{x}
blog image

User Activity for the Past 30 Days I

Table: Activity

+---------------+---------+
| Column Name   | Type    |
+---------------+---------+
| user_id       | int     |
| session_id    | int     |
| activity_date | date    |
| activity_type | enum    |
+---------------+---------+
This table may have duplicate rows.
The activity_type column is an ENUM (category) of type ('open_session', 'end_session', 'scroll_down', 'send_message').
The table shows the user activities for a social media website. 
Note that each session belongs to exactly one user.

 

Write a solution to find the daily active user count for a period of 30 days ending 2019-07-27 inclusively.
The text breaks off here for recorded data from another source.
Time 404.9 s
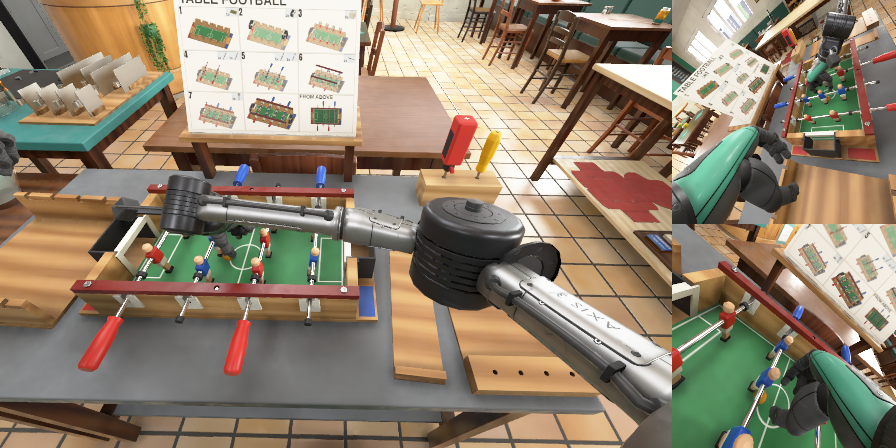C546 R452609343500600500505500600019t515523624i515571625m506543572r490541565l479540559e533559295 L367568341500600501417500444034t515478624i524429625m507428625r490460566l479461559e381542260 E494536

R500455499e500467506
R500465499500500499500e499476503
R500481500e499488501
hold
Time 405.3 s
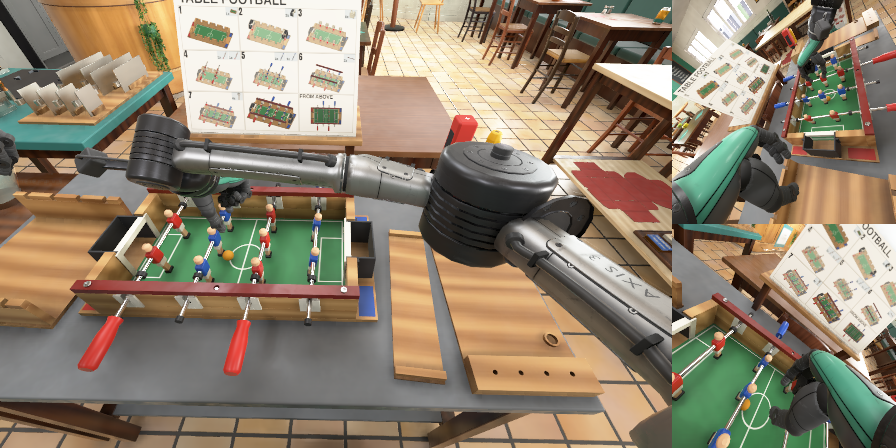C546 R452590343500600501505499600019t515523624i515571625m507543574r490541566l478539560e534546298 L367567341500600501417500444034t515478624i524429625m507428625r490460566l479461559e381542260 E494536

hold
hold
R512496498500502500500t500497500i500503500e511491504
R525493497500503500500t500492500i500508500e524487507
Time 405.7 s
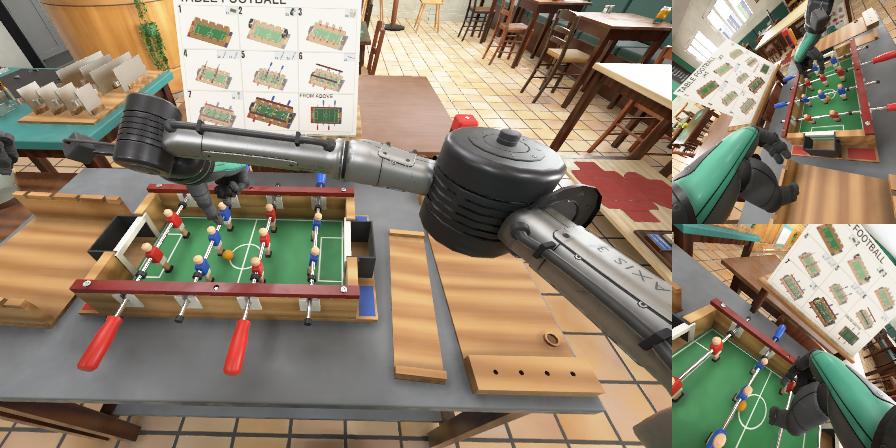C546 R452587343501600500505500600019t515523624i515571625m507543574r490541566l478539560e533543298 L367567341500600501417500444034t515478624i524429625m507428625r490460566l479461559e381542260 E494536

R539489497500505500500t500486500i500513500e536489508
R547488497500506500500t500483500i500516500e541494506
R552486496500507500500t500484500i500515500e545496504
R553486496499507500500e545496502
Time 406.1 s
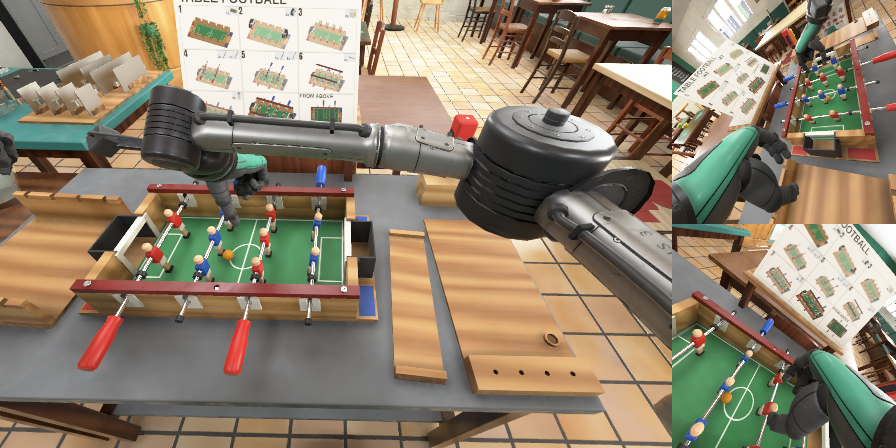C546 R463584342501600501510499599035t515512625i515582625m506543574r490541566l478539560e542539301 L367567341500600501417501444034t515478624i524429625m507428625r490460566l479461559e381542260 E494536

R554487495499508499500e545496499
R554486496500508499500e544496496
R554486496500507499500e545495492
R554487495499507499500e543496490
A user was active on someday if they made at least one activity on that day.

Return the result table in any order.

The result format is in the following example.

 

Example 1:

Input: 
Activity table:
+---------+------------+---------------+---------------+
| user_id | session_id | activity_date | activity_type |
+---------+------------+---------------+---------------+
| 1       | 1          | 2019-07-20    | open_session  |
| 1       | 1          | 2019-07-20    | scroll_down   |
| 1       | 1          | 2019-07-20    | end_session   |
| 2       | 4          | 2019-07-20    | open_session  |
| 2       | 4          | 2019-07-21    | send_message  |
| 2       | 4          | 2019-07-21    | end_session   |
| 3       | 2          | 2019-07-21    | open_session  |
| 3       | 2          | 2019-07-21    | send_message  |
| 3       | 2          | 2019-07-21    | end_session   |
| 4       | 3          | 2019-06-25    | open_session  |
| 4       | 3          | 2019-06-25    | end_session   |
+---------+------------+---------------+---------------+
Output: 
+------------+--------------+ 
| day        | active_users |
+------------+--------------+ 
| 2019-07-20 | 2            |
| 2019-07-21 | 2            |
+------------+--------------+ 
Explanation: Note that we do not care about days with zero active users.

Solution Explanation for LeetCode 1141: User Activity for the Past 30 Days I

This problem requires retrieving the daily active user count for the 30 days leading up to and including 2019-07-27. A user is considered active on a day if they performed at least one activity.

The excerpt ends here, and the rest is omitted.